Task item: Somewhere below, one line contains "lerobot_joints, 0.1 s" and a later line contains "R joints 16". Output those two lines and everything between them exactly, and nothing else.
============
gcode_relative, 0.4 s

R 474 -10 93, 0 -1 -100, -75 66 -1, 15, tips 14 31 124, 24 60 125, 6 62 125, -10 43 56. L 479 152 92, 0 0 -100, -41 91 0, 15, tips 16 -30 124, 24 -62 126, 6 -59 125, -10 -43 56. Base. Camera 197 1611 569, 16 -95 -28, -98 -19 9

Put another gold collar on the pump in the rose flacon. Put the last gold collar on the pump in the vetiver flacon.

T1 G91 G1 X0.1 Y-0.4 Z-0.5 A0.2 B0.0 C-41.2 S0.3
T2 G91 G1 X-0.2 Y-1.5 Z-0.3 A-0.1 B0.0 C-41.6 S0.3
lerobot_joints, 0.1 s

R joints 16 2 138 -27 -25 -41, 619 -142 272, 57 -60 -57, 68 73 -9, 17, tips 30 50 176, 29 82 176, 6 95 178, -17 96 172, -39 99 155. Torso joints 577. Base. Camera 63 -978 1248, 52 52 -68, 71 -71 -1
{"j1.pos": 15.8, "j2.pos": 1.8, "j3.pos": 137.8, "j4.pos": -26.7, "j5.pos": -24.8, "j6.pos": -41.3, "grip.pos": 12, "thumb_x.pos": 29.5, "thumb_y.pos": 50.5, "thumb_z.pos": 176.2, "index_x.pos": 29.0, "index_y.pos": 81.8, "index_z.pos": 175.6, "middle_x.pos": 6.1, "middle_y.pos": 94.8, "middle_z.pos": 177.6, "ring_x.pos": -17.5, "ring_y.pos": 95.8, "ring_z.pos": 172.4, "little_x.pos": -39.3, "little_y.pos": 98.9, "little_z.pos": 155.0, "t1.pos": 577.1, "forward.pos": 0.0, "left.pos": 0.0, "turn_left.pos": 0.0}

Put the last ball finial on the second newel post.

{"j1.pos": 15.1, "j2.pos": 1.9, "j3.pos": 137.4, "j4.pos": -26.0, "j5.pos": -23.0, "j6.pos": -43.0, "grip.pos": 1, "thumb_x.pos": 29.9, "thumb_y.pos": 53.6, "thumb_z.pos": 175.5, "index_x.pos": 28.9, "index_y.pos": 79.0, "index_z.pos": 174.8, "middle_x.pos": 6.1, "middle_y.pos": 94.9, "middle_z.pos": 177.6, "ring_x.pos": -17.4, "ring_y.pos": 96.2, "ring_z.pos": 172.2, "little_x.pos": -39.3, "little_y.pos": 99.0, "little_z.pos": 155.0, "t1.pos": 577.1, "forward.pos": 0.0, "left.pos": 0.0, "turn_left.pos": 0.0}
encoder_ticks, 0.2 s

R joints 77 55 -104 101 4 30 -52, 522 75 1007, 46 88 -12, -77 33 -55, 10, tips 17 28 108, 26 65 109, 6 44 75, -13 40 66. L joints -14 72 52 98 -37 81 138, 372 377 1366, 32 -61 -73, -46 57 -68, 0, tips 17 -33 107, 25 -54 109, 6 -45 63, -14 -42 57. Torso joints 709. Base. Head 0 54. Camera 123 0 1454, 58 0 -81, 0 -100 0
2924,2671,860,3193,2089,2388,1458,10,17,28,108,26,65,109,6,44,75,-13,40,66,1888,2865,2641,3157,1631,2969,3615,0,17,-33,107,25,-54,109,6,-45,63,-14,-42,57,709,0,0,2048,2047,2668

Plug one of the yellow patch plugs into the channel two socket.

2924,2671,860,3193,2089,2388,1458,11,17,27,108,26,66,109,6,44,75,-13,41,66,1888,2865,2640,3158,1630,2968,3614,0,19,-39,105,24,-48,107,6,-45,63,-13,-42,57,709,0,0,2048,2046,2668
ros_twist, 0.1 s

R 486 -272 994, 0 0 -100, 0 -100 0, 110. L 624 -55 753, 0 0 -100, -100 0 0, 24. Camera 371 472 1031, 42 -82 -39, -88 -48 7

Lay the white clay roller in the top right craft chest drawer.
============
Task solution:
lerobot_joints, 0.1 s

R joints 16 2 138 -27 -25 -41, 619 -142 272, 57 -60 -57, 68 73 -9, 17, tips 30 50 176, 29 82 176, 6 95 178, -17 96 172, -39 99 155. Torso joints 577. Base. Camera 63 -978 1248, 52 52 -68, 71 -71 -1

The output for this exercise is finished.